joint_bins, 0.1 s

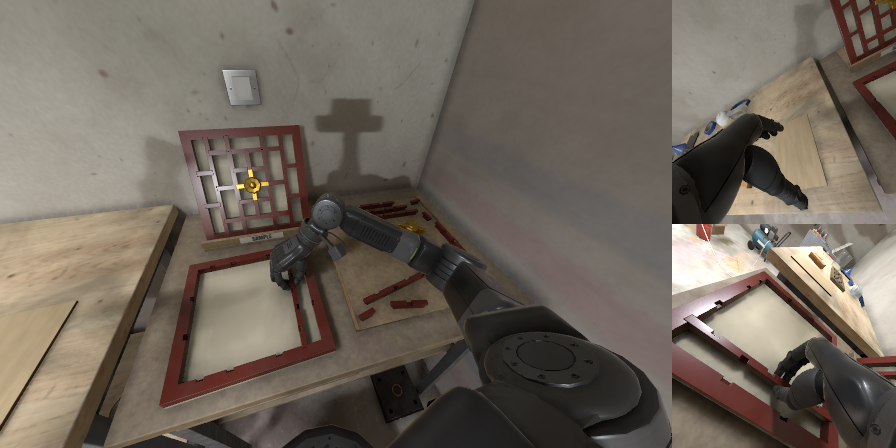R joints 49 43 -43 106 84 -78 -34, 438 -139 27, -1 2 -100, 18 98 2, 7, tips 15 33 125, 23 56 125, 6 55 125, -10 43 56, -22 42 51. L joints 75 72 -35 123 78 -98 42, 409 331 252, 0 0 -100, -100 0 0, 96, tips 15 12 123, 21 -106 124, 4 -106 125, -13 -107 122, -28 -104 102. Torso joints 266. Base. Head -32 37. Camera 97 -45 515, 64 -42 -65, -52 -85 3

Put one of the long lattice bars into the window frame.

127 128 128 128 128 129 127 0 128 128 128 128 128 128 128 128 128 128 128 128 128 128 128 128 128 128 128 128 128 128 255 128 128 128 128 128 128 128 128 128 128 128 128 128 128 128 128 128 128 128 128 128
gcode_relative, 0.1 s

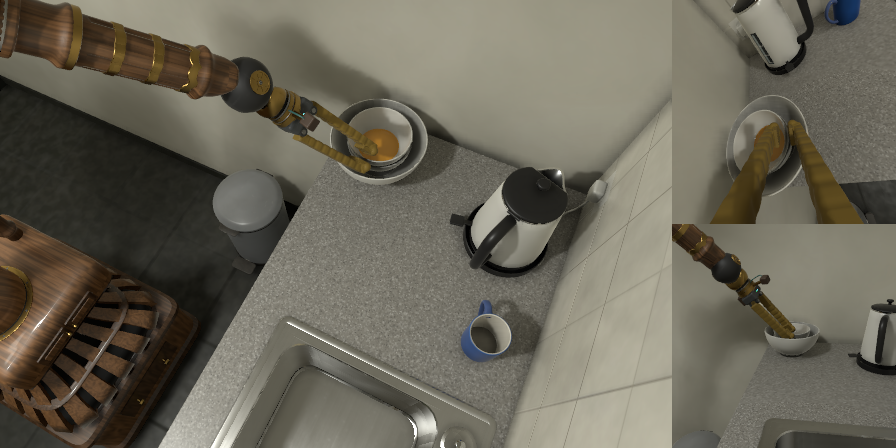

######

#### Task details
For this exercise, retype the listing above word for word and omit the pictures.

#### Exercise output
joint_bins, 0.1 s

R joints 49 43 -43 106 84 -78 -34, 438 -139 27, -1 2 -100, 18 98 2, 7, tips 15 33 125, 23 56 125, 6 55 125, -10 43 56, -22 42 51. L joints 75 72 -35 123 78 -98 42, 409 331 252, 0 0 -100, -100 0 0, 96, tips 15 12 123, 21 -106 124, 4 -106 125, -13 -107 122, -28 -104 102. Torso joints 266. Base. Head -32 37. Camera 97 -45 515, 64 -42 -65, -52 -85 3

Put one of the long lattice bars into the window frame.

127 128 128 128 128 129 127 0 128 128 128 128 128 128 128 128 128 128 128 128 128 128 128 128 128 128 128 128 128 128 255 128 128 128 128 128 128 128 128 128 128 128 128 128 128 128 128 128 128 128 128 128
gcode_relative, 0.1 s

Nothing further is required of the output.